The Funniest Tweets of the Week
Photo courtesy of Getty ImagesIt’s Bong Joon Ho’s world now, the rest of us just live in it. The Oscars were on Sunday and they were… long! The show proceeded without a host, again, and instead decided to fill their runtime with presenters presenting presenters, an opening musical number that referenced multiple films not nominated for anything, and Eminem for reasons still unknown. Despite Mr. Mathers’ random-as-hell performance of an 18-year-old song, the best part of the night was seeing Todd Phillips get beat out by Bong Joon Ho and the Parasite crew for Best Director and Best Picture. The film went on to win for Best Original Screenplay, Best International Film, and Best Oscar GIFs (unofficial).
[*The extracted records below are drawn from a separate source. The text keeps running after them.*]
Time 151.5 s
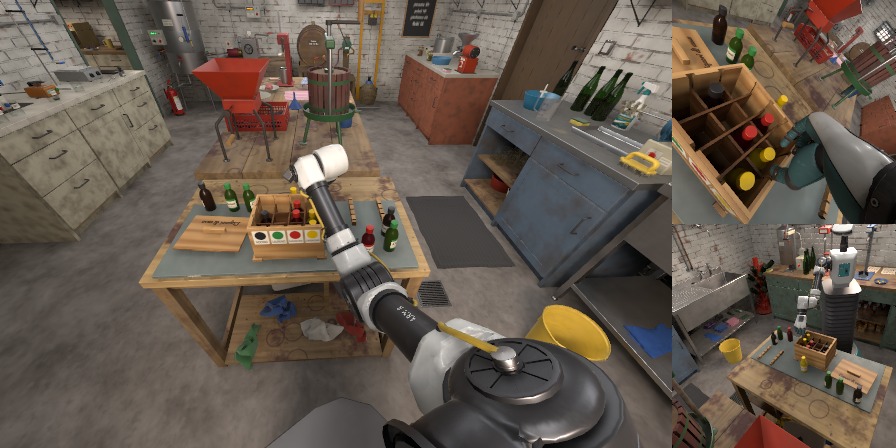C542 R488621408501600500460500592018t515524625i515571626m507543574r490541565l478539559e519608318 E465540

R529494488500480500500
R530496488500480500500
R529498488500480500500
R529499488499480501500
While we’re busy handing out accolades, let’s look at the nominees for Paste’s funniest tweets of the week.
ME: hello
CHARACTER IN A WES ANDERSON FILM: good evening. or salutations. or perhaps it’s almost goodnight, i’m sorry. i was never good with time or clocks or meaningful friendships, huh. …do you know how to get to the TITLE OF FILM? blinks thrice
90s FRENCH SONG PLAYS
— Matt Buechele (@mattbooshell) February 12, 2020
remembering when all the women everywhere were like “don’t hit on women while they’re at work!” like I support y’all but you’ve effectively ruined my life and I hope ur happy
— samm severin (@waitressboner) February 12, 2020
Amy Klobuchar is the favorite candidate of Americans who feel powerless to get back their lawnmower, which their neighbor borrowed MONTHS ago.
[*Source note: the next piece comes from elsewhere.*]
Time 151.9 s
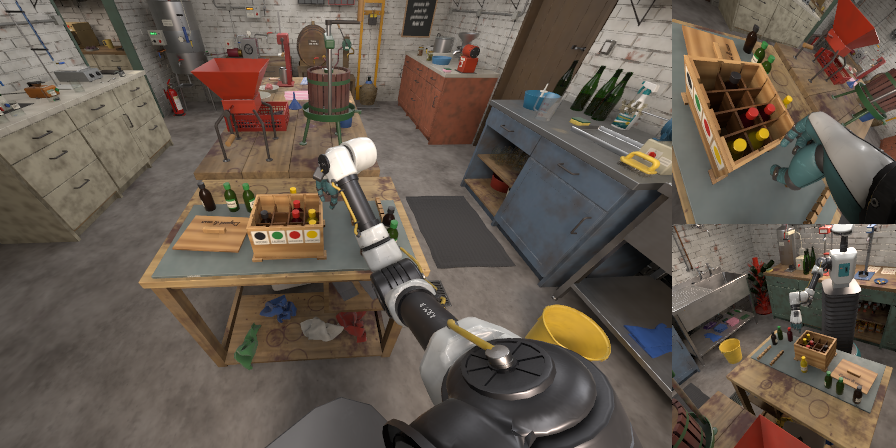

— Josh Gondelman (@joshgondelman) February 12, 2020
when i overhear gossip that has nothing to do with me or anyone i know or have ever met pic.twitter.com/qpSHhhDWs8
— Kristen Arnett (@Kristen_Arnett) February 11, 2020
Give a man an ass and he’ll eat for a day.
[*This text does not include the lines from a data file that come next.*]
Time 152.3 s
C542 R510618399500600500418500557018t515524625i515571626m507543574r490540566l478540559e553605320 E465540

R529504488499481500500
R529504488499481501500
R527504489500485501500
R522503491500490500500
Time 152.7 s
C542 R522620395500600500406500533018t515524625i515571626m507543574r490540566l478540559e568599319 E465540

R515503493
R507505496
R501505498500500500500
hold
But, teach a man to ass and … (1/52)
— amber ruffin (@ambermruffin) February 11, 2020
Do I go on a date with a 41 year-old who has “never missed a Coachella” or do I call my dad?
— Hanna Dickinson (@hansdickie) February 11, 2020
What throws me off about Amy Klobuchar is she’s named Amy. That’s a Joan and don’t tell me otherwise.
— Louis Virtel (@louisvirtel) February 11, 2020
Chrissy Tiegen: guys I made floor nachos, they’re nachos you eat while you sit on the floor & fart up an area rug, lol am I even allowed to say that
BuzzFeed: Umm Floor Nachos!? 10 More Reasons To Abandon The False Abrahamic God & Sacrifice Vestal Virgins In Chrissy’s Name— Jake Paul Sartre (@PissJugTycoon) February 11, 2020
If anyone ever tells you that Italians aren’t white just remind them that we came up with the phrase “that’s a spicy meat-a-ball!” We think meatballs are spicy. We’re white.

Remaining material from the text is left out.